Because we're in a state of rest, we only need to consider the order-\(\epsilon\) terms we found before. Let us look at the evolution equation after rewriting everything in terms of the geostrophic streamfunction \(\psi\):
$$\left( \frac{D}{Dt}\left[\nabla^2 - \frac{f_0^2}{gH}\right] + \beta \frac{\partial}{\partial x} \right)\psi = 0$$
To linearize, we simply get rid of the non-linear advective term, so we are left only with a partial derivative with respect to time:
$$\left( \frac{\partial}{\partial t}\left[\nabla^2 - \frac{f_0^2}{gH}\right] + \beta \frac{\partial}{\partial x} \right)\psi = 0$$
To study waves in this system, we will substitute a plane-wave solution via a Fourier series expansion:
$$ \psi(\vec{x}) = \sum\limits_{k,l,\omega}\tilde{\psi}_k\text{exp}\left[i\left(kx+ly - \omega t\right)\right] $$
Because the equation is linear, we can study individual modes and set the streamfunction equal to just one term in this sum (physically it must equal the real part of this term, but by linearity the coefficient will simply drop out). Differentiation becomes multiplication under this transform.
Substituting,
\begin{align*}\left( -\cancel{i}\omega\left[-(k^2+l^2) - \frac{f_0^2}{gH}\right] + \cancel{i}k\beta \right)\tilde{\psi} &= 0\end{align*}
Let \(k_d = \frac{f_0}{\sqrt{gH}}\). This is the inverse of \(L_d\), the Rossby radius of deformation. So
\begin{align*} 0 &=\left(-\omega\left[-k^2-l^2 - k_d^2\right] + k\beta \right)\tilde{\psi} \\
\omega &= -\frac{\beta k}{k^2+l^2+k_d^2} \end{align*}
Let \(\vec{K} = (k,l)\), the wavenumber vector. The phase velocity is
\begin{align*}
\vec{v}_{p} &= \frac{\omega\vec{K}}{|\vec{K}|^2} = -\frac{\beta k\vec{K}}{|\vec{K}|(|\vec{K}|^2+k_d^2)}\\
\end{align*}
For the group velocity, we need to calculate the derivatives with respect to \(k\) and \(l\).
\begin{align*}
u_g &= \frac{\partial \omega}{\partial k} \\
&= -\beta \frac{(k^2+l^2+k_d^2) - k(2k)}{(k^2+l^2+k_d^2)^2} \\
&=-\beta \frac{(-k^2+l^2+k_d^2)}{(k^2+l^2+k_d^2)^2}\\
v_g &= \frac{\partial \omega}{\partial l}\\
&= \frac{2\beta k l}{(k^2+l^2+k_d^2)^2}
\end{align*}
So
\begin{align*}
\vec{v}_g &= \frac{\beta }{(k^2+l^2+k_d^2)^2} \begin{pmatrix} k^2-l^2-k_d^2 \\ 2kl\end{pmatrix}
\end{align*}
We found the meridional group velocity of the waves in the last part:
$$ v_{g} = \frac{2\beta k l}{(k^2+l^2+k_d^2)^2}$$
So this is proportional to \(kl\), and we need to show that the direction of the eddy momentum flux is proportional to \(-kl\).

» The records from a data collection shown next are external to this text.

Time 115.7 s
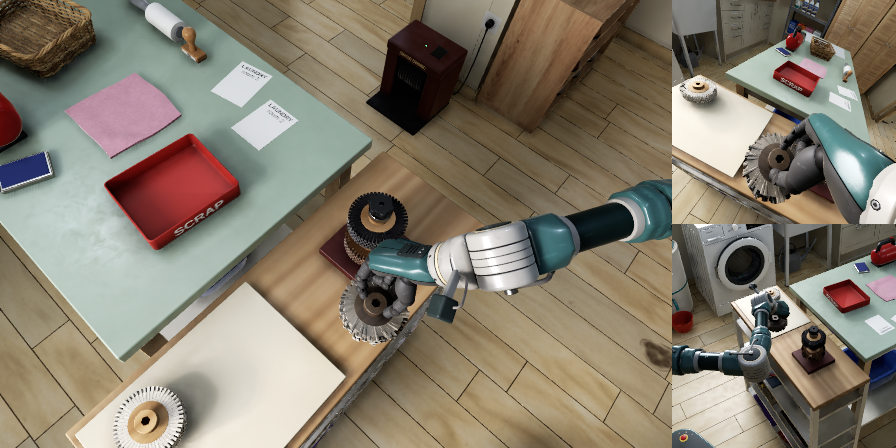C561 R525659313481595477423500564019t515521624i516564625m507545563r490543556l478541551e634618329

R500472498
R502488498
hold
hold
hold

Since we linearized about a state of rest, \(u=u'\) and \(v=v'\). Recall the relationship between the streamfunction and velocities:
\begin{align*}
u' &= -\frac{\partial \psi}{\partial y}\\
v' &= \frac{\partial \psi}{\partial x}
\end{align*}
which gives the following relationship between their Fourier coefficients:
\begin{align*}
\tilde{u} &= -il \tilde{\psi} \\
\tilde{v} &= ik \tilde{\psi}
\end{align*}
To compute \(\overline{u'v'}\), we can use the following formula: if
\begin{align*}
A &= \Re\left\{\tilde{A} \exp(i\theta)\right\}\\
B &= \Re\left\{\tilde{B} \exp(i\theta)\right\}
\end{align*}
where \( \theta = kx + ly - \omega t\), then
\begin{align*}
\overline{AB} &= \frac{1}{2}\Re\left\{ \tilde{A}^{*} \tilde{B}\right\}
\end{align*}
We use this to arrive at our desired expression:
\begin{align*}
\overline{u'v'} &= \frac{1}{2}\Re\left( il \tilde{\psi}^{*} ik \tilde{\psi}\right)\\
&=-\frac{|\tilde{\psi}|^2 kl}{2}
\end{align*}
and so this is in the opposite direction of the meridional group velocity.